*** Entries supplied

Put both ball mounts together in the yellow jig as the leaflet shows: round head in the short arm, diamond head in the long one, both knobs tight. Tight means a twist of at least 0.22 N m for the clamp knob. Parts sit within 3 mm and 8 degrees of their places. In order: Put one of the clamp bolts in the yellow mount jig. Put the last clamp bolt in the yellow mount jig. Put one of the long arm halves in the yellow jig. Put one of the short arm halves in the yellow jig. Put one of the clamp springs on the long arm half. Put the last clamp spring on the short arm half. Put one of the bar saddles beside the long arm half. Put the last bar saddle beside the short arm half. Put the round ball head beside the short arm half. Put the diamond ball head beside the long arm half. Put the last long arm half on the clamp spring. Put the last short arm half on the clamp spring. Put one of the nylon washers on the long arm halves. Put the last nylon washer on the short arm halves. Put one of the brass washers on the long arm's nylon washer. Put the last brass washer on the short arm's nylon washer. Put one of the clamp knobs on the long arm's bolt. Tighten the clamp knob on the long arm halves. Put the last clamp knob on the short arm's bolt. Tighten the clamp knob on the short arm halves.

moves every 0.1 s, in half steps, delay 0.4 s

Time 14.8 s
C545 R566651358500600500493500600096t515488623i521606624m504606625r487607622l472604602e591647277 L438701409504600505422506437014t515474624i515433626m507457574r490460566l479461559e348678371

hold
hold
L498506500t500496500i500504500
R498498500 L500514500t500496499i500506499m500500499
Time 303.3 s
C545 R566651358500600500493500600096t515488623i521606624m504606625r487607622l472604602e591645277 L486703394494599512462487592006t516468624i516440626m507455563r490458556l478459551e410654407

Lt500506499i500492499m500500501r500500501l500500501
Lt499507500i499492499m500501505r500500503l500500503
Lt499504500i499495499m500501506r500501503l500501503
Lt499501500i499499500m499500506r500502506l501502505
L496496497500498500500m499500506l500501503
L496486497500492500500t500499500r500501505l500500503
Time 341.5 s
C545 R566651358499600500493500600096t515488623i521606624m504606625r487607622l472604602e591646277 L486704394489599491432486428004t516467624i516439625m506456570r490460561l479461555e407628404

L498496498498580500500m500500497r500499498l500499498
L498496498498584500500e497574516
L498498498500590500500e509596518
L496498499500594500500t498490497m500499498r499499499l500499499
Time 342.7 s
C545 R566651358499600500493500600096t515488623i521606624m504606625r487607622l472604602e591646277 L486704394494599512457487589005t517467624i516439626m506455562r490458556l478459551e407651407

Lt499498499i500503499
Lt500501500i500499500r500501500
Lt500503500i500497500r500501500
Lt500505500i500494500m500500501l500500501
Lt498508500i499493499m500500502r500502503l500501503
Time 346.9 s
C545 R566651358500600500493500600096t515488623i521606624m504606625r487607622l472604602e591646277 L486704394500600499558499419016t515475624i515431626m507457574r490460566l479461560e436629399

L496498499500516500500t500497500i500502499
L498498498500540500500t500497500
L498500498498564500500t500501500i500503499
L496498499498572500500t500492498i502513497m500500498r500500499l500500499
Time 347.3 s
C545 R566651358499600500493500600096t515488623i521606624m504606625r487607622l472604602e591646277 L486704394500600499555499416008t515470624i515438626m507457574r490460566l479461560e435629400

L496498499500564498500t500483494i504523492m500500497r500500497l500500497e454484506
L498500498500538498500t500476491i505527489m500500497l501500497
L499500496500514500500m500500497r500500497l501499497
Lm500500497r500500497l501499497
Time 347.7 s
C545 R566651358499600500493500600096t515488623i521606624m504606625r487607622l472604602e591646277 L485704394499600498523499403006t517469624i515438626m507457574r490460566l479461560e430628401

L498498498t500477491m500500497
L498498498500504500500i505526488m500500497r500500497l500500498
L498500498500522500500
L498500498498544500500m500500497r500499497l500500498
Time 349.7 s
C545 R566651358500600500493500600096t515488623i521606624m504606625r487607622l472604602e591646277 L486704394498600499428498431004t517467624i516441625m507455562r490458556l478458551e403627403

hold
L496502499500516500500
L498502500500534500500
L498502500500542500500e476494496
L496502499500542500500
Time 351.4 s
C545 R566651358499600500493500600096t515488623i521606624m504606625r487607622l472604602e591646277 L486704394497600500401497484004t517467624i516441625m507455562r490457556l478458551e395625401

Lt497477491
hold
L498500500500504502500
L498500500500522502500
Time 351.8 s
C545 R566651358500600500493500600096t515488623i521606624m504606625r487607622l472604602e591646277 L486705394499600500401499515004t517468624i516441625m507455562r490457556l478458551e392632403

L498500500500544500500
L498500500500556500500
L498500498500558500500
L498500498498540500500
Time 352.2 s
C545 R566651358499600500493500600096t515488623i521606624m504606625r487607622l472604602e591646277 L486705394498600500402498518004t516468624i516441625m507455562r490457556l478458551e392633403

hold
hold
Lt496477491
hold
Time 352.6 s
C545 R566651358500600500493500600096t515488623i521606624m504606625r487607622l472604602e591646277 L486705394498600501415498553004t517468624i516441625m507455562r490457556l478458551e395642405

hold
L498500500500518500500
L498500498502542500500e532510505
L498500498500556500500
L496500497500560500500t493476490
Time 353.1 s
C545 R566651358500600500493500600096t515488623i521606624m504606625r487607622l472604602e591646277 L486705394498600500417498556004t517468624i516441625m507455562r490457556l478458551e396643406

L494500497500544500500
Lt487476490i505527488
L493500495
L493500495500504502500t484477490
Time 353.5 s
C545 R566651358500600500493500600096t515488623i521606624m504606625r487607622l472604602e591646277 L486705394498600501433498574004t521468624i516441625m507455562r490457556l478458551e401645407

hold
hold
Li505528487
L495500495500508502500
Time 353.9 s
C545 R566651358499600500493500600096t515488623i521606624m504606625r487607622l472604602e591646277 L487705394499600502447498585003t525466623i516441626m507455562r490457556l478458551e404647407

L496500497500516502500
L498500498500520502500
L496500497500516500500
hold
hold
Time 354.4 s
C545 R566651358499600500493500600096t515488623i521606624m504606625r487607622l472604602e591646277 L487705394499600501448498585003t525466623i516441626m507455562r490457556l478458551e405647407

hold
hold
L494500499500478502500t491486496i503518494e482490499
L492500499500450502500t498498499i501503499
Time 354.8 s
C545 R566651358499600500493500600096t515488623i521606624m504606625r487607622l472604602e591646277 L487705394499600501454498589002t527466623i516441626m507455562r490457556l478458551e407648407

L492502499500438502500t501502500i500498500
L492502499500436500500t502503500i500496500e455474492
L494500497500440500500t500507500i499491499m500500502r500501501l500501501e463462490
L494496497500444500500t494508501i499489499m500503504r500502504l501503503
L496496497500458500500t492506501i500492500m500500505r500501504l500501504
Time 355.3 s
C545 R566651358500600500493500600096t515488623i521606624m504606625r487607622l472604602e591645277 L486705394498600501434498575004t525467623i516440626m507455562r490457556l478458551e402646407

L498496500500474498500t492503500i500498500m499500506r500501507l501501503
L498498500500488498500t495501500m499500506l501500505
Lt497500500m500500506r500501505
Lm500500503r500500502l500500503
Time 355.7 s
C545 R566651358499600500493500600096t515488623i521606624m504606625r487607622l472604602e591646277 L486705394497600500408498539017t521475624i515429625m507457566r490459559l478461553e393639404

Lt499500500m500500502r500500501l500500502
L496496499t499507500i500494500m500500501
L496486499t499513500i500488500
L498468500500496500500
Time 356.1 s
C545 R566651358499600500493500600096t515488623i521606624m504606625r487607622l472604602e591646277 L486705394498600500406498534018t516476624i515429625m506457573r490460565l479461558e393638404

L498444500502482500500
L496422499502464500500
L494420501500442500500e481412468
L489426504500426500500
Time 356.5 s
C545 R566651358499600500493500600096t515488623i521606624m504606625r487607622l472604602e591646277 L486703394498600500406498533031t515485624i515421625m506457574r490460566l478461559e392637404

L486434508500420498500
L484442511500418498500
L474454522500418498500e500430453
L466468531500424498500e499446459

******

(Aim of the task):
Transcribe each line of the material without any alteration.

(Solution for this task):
Put both ball mounts together in the yellow jig as the leaflet shows: round head in the short arm, diamond head in the long one, both knobs tight. Tight means a twist of at least 0.22 N m for the clamp knob. Parts sit within 3 mm and 8 degrees of their places. In order: Put one of the clamp bolts in the yellow mount jig. Put the last clamp bolt in the yellow mount jig. Put one of the long arm halves in the yellow jig. Put one of the short arm halves in the yellow jig. Put one of the clamp springs on the long arm half. Put the last clamp spring on the short arm half. Put one of the bar saddles beside the long arm half. Put the last bar saddle beside the short arm half. Put the round ball head beside the short arm half. Put the diamond ball head beside the long arm half. Put the last long arm half on the clamp spring. Put the last short arm half on the clamp spring. Put one of the nylon washers on the long arm halves. Put the last nylon washer on the short arm halves. Put one of the brass washers on the long arm's nylon washer. Put the last brass washer on the short arm's nylon washer. Put one of the clamp knobs on the long arm's bolt. Tighten the clamp knob on the long arm halves. Put the last clamp knob on the short arm's bolt. Tighten the clamp knob on the short arm halves.

moves every 0.1 s, in half steps, delay 0.4 s

Time 14.8 s
C545 R566651358500600500493500600096t515488623i521606624m504606625r487607622l472604602e591647277 L438701409504600505422506437014t515474624i515433626m507457574r490460566l479461559e348678371

hold
hold
L498506500t500496500i500504500
R498498500 L500514500t500496499i500506499m500500499
Time 303.3 s
C545 R566651358500600500493500600096t515488623i521606624m504606625r487607622l472604602e591645277 L486703394494599512462487592006t516468624i516440626m507455563r490458556l478459551e410654407

Lt500506499i500492499m500500501r500500501l500500501
Lt499507500i499492499m500501505r500500503l500500503
Lt499504500i499495499m500501506r500501503l500501503
Lt499501500i499499500m499500506r500502506l501502505
L496496497500498500500m499500506l500501503
L496486497500492500500t500499500r500501505l500500503
Time 341.5 s
C545 R566651358499600500493500600096t515488623i521606624m504606625r487607622l472604602e591646277 L486704394489599491432486428004t516467624i516439625m506456570r490460561l479461555e407628404

L498496498498580500500m500500497r500499498l500499498
L498496498498584500500e497574516
L498498498500590500500e509596518
L496498499500594500500t498490497m500499498r499499499l500499499
Time 342.7 s
C545 R566651358499600500493500600096t515488623i521606624m504606625r487607622l472604602e591646277 L486704394494599512457487589005t517467624i516439626m506455562r490458556l478459551e407651407

Lt499498499i500503499
Lt500501500i500499500r500501500
Lt500503500i500497500r500501500
Lt500505500i500494500m500500501l500500501
Lt498508500i499493499m500500502r500502503l500501503
Time 346.9 s
C545 R566651358500600500493500600096t515488623i521606624m504606625r487607622l472604602e591646277 L486704394500600499558499419016t515475624i515431626m507457574r490460566l479461560e436629399

L496498499500516500500t500497500i500502499
L498498498500540500500t500497500
L498500498498564500500t500501500i500503499
L496498499498572500500t500492498i502513497m500500498r500500499l500500499
Time 347.3 s
C545 R566651358499600500493500600096t515488623i521606624m504606625r487607622l472604602e591646277 L486704394500600499555499416008t515470624i515438626m507457574r490460566l479461560e435629400

L496498499500564498500t500483494i504523492m500500497r500500497l500500497e454484506
L498500498500538498500t500476491i505527489m500500497l501500497
L499500496500514500500m500500497r500500497l501499497
Lm500500497r500500497l501499497
Time 347.7 s
C545 R566651358499600500493500600096t515488623i521606624m504606625r487607622l472604602e591646277 L485704394499600498523499403006t517469624i515438626m507457574r490460566l479461560e430628401

L498498498t500477491m500500497
L498498498500504500500i505526488m500500497r500500497l500500498
L498500498500522500500
L498500498498544500500m500500497r500499497l500500498
Time 349.7 s
C545 R566651358500600500493500600096t515488623i521606624m504606625r487607622l472604602e591646277 L486704394498600499428498431004t517467624i516441625m507455562r490458556l478458551e403627403

hold
L496502499500516500500
L498502500500534500500
L498502500500542500500e476494496
L496502499500542500500
Time 351.4 s
C545 R566651358499600500493500600096t515488623i521606624m504606625r487607622l472604602e591646277 L486704394497600500401497484004t517467624i516441625m507455562r490457556l478458551e395625401

Lt497477491
hold
L498500500500504502500
L498500500500522502500
Time 351.8 s
C545 R566651358500600500493500600096t515488623i521606624m504606625r487607622l472604602e591646277 L486705394499600500401499515004t517468624i516441625m507455562r490457556l478458551e392632403

L498500500500544500500
L498500500500556500500
L498500498500558500500
L498500498498540500500
Time 352.2 s
C545 R566651358499600500493500600096t515488623i521606624m504606625r487607622l472604602e591646277 L486705394498600500402498518004t516468624i516441625m507455562r490457556l478458551e392633403

hold
hold
Lt496477491
hold
Time 352.6 s
C545 R566651358500600500493500600096t515488623i521606624m504606625r487607622l472604602e591646277 L486705394498600501415498553004t517468624i516441625m507455562r490457556l478458551e395642405

hold
L498500500500518500500
L498500498502542500500e532510505
L498500498500556500500
L496500497500560500500t493476490
Time 353.1 s
C545 R566651358500600500493500600096t515488623i521606624m504606625r487607622l472604602e591646277 L486705394498600500417498556004t517468624i516441625m507455562r490457556l478458551e396643406

L494500497500544500500
Lt487476490i505527488
L493500495
L493500495500504502500t484477490
Time 353.5 s
C545 R566651358500600500493500600096t515488623i521606624m504606625r487607622l472604602e591646277 L486705394498600501433498574004t521468624i516441625m507455562r490457556l478458551e401645407

hold
hold
Li505528487
L495500495500508502500
Time 353.9 s
C545 R566651358499600500493500600096t515488623i521606624m504606625r487607622l472604602e591646277 L487705394499600502447498585003t525466623i516441626m507455562r490457556l478458551e404647407

L496500497500516502500
L498500498500520502500
L496500497500516500500
hold
hold
Time 354.4 s
C545 R566651358499600500493500600096t515488623i521606624m504606625r487607622l472604602e591646277 L487705394499600501448498585003t525466623i516441626m507455562r490457556l478458551e405647407

hold
hold
L494500499500478502500t491486496i503518494e482490499
L492500499500450502500t498498499i501503499
Time 354.8 s
C545 R566651358499600500493500600096t515488623i521606624m504606625r487607622l472604602e591646277 L487705394499600501454498589002t527466623i516441626m507455562r490457556l478458551e407648407

L492502499500438502500t501502500i500498500
L492502499500436500500t502503500i500496500e455474492
L494500497500440500500t500507500i499491499m500500502r500501501l500501501e463462490
L494496497500444500500t494508501i499489499m500503504r500502504l501503503
L496496497500458500500t492506501i500492500m500500505r500501504l500501504
Time 355.3 s
C545 R566651358500600500493500600096t515488623i521606624m504606625r487607622l472604602e591645277 L486705394498600501434498575004t525467623i516440626m507455562r490457556l478458551e402646407

L498496500500474498500t492503500i500498500m499500506r500501507l501501503
L498498500500488498500t495501500m499500506l501500505
Lt497500500m500500506r500501505
Lm500500503r500500502l500500503
Time 355.7 s
C545 R566651358499600500493500600096t515488623i521606624m504606625r487607622l472604602e591646277 L486705394497600500408498539017t521475624i515429625m507457566r490459559l478461553e393639404

Lt499500500m500500502r500500501l500500502
L496496499t499507500i500494500m500500501
L496486499t499513500i500488500
L498468500500496500500
Time 356.1 s
C545 R566651358499600500493500600096t515488623i521606624m504606625r487607622l472604602e591646277 L486705394498600500406498534018t516476624i515429625m506457573r490460565l479461558e393638404

L498444500502482500500
L496422499502464500500
L494420501500442500500e481412468
L489426504500426500500
Time 356.5 s
C545 R566651358499600500493500600096t515488623i521606624m504606625r487607622l472604602e591646277 L486703394498600500406498533031t515485624i515421625m506457574r490460566l478461559e392637404

L486434508500420498500
L484442511500418498500
L474454522500418498500e500430453
L466468531500424498500e499446459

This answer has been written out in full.